Add diced onion and cook for 3 minutes until softened.
Add minced garlic and cook for 30 seconds until fragrant.
Add ground beef to the skillet and cook, breaking it apart with a spatula, until browned and cooked through, about 6-8 minutes.
Drain any excess fat from the skillet.
Add diced red bell pepper and zucchini to the skillet and cook for 4-5 minutes until vegetables are tender.

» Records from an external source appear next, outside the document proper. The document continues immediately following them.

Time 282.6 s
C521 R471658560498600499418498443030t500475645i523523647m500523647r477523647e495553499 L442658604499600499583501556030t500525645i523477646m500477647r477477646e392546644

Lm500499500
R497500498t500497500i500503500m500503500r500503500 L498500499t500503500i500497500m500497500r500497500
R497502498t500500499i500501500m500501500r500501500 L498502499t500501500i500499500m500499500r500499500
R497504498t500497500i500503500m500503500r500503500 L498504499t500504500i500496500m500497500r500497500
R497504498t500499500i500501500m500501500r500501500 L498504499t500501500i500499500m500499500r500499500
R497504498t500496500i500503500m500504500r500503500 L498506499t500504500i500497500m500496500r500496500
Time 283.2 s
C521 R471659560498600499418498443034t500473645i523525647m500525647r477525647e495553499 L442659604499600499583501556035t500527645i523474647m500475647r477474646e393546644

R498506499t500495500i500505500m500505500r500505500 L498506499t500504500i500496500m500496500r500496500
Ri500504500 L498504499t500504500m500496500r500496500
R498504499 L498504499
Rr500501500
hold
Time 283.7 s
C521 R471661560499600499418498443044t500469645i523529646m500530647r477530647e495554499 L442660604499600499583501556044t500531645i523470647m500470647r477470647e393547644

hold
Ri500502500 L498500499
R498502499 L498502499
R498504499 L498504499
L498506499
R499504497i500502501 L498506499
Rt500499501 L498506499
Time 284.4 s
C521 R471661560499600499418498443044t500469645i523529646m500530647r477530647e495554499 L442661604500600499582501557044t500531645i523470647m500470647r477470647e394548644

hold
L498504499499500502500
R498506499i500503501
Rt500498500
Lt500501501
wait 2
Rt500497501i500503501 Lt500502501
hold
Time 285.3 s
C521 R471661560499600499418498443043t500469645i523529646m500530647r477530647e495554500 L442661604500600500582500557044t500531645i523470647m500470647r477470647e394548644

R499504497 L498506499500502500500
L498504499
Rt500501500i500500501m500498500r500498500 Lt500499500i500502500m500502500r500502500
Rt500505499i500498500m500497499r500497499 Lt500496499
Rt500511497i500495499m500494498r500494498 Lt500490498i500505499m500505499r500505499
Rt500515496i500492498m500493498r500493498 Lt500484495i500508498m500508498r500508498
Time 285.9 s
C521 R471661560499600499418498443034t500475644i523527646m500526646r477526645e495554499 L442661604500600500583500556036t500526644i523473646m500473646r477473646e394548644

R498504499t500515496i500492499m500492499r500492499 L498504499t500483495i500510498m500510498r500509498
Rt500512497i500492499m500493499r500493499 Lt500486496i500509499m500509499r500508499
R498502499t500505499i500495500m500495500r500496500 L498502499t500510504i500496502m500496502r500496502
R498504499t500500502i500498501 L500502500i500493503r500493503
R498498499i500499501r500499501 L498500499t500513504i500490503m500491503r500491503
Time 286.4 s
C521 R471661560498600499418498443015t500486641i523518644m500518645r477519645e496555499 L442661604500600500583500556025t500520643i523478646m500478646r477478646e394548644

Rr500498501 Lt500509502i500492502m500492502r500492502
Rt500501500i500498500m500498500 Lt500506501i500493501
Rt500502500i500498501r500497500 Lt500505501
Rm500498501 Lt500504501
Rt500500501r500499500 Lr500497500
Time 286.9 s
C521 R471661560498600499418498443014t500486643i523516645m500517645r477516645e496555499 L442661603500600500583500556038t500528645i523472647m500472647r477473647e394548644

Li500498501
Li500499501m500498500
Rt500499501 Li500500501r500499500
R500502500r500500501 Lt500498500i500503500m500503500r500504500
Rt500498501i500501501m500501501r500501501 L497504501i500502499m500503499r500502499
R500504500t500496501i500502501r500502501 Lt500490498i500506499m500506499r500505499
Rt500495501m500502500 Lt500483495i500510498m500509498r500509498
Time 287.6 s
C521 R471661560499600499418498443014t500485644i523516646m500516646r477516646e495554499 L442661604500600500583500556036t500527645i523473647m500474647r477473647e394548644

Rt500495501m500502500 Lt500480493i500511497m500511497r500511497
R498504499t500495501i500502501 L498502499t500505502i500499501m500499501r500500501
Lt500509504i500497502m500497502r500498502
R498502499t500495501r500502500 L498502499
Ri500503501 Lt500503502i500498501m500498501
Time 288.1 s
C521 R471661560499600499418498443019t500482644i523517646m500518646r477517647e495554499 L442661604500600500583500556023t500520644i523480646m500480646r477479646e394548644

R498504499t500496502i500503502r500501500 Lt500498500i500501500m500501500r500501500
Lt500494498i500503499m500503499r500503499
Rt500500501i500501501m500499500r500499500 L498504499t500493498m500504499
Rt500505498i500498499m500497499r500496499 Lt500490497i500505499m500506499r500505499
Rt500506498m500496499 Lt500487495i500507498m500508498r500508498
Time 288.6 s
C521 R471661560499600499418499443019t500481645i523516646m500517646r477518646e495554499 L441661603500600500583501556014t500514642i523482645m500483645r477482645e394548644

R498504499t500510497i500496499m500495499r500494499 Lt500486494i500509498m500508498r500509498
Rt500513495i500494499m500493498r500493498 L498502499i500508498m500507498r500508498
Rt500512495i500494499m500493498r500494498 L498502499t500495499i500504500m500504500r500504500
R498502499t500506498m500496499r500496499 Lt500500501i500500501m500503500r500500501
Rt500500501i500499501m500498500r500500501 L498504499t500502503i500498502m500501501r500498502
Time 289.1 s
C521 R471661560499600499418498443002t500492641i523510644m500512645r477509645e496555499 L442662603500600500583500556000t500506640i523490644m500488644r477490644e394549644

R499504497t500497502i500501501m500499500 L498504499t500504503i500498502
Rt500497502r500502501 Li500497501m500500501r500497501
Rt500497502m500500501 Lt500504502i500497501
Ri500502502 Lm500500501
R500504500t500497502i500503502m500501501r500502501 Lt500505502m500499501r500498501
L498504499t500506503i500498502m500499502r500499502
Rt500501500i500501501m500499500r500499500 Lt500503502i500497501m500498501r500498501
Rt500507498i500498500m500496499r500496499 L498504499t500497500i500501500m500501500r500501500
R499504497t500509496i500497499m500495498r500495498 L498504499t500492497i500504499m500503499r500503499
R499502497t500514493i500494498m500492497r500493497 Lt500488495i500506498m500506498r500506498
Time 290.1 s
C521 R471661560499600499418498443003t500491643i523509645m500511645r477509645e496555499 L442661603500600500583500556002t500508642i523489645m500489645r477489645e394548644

Stir in cooked black beans, ground cumin, smoked paprika, chili powder, salt, and black pepper.
Pour in beef broth and stir to combine. Cook for an additional 2-3 minutes until heated through and slightly reduced.
Remove from heat and sprinkle chopped fresh cilantro on top before serving.
- Prep Time: 10 minutes
- Cook Time: 20 minutes
For this recipe, a sturdy skillet works best — nothing too small or flimsy, since you’ll be stirring and browning the beef. I usually pair this with a simple side salad or a few warm tortillas to scoop it up. Sometimes, I swap out the black beans for kidney beans or even corn, depending on what’s in the fridge. If you’re feeling adventurous, sprinkling a little shredded cheese on top at the end can’t hurt, though I haven’t tested all these variations extensively.
FAQ
Can I use a different type of ground meat? Sure! Ground turkey or chicken could work, though the flavor and fat content will be different.
What if I’m short on time? You can prep the veggies ahead of time or use pre-chopped options to speed things up.
Is this recipe freezer-friendly? Leftovers keep well in the fridge for a few days, but freezing might alter the texture of the veggies.
Ready to give this high protein ground beef skillet a go? Trust me, it’s the kind of meal that feels like a win even on the busiest nights.